During the war, Moscu gradually moved toward communism, being engaged with the "maximalist" group that chose to continue its activity clandestinely in German-occupied Romania. In 1918 he was arrested in Bucharest by the German military administration and sentenced to four and a half years confinement in Jilava Prison for spreading a manifesto saluting the Russian Revolution. Set free in November 1918, he was arrested again the following month on charges of "attack on public security", after the reinstalled Romanian authorities opened fire on demonstrating workers during a general strike. Moscu left the country in March 1919 and, after a brief internment at Užice, made his way to Austria, where he re-established contact with the Romanian movement. In November he represented the youth wing of the Socialist Party in the Berlin Congress that created the Communist Youth International, signing its founding manifesto in the name of the Working Youth of Romania. After a failed attempt to return to Romania in the summer of 1920, Moscu was finally able to do so during autumn.
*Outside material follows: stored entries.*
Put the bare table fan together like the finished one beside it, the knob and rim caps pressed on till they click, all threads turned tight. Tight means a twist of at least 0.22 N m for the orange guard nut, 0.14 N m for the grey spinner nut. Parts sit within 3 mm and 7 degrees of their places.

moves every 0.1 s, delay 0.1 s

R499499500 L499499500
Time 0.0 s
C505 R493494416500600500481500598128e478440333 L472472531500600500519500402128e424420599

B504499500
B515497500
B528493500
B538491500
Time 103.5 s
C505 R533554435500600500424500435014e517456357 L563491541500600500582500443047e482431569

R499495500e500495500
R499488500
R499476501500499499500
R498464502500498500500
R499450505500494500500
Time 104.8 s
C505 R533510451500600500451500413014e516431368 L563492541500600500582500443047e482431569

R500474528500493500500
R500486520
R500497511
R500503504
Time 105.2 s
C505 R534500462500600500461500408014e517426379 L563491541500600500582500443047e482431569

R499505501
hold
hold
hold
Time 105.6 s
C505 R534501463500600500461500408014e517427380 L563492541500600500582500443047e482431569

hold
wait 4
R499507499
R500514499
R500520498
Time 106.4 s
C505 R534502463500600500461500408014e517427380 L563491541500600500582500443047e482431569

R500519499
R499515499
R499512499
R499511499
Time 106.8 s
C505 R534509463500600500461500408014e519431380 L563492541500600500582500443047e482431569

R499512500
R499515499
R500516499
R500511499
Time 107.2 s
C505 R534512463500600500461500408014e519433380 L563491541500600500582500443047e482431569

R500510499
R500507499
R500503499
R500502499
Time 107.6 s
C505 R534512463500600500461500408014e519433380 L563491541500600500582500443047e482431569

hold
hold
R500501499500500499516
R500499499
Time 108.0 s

In Bucharest he became one of the main supporters of the creation of a Communist Party, also organising a conference of the clandestine communist factions in Iași during the spring of 1921. In June 1921 he left Romania for Soviet Russia with his wife Clara (also known under the pseudonym Ana Bădulescu). Moscu, who had by the time adopted the name Bădulescu, headed the Romanian delegation to the Third Congress of the Communist International (Comintern), being elected a member of its Executive Committee (ECCI), as the sole Romanian representative. At the same Congress his wife was elected in the International Communist Women's Secretariat. Afterwards, the couple moved to Moscow, and was active in the Comintern press. Designated the Romanian representative to the Balkan Communist Federation in 1922, Moscu moved to Bulgaria, where the latter organisation had its headquarters. Following the Balkan Conference held in Moscow in autumn 1923, he settled in the Soviet Union and was appointed deputy rapporteur of the ECCI for the Balkan countries. In 1924 he was admitted in the Bolshevik Party, and later that year participated in Romanian Communist Party's third congress, which took place in Vienna. During most of the interwar, Moscu remained the RCP permanent delegate to the Comintern, and in 1927 he was also appointed a member in the Balkan Secretariat of the Comintern.

In 1929, during the intense factional fights which divided the Romanian Communist Party, Moscu left the Comintern apparatus and, after taking some university courses in commerce, he led the international section of the Soviet National Committee of Standardization. After September 1932, when the section was disbanded, he worked as the assistant manager of the international section of the People's Commissariat for Communications of the USSR. Temporarily excluded from the Communist Party, Moscu had to leave this position and start working as a consulting editor for the Co-operative Publishing Society of Foreign Workers in the USSR. Expelled again from the Party in 1935, he was eventually killed in 1937, during the Great Purge, accused of creating a spy ring inside the ECCI. He was later rehabilitated, first in the USSR and then in Romania, during the de-stalinization campaigns in the Eastern Bloc.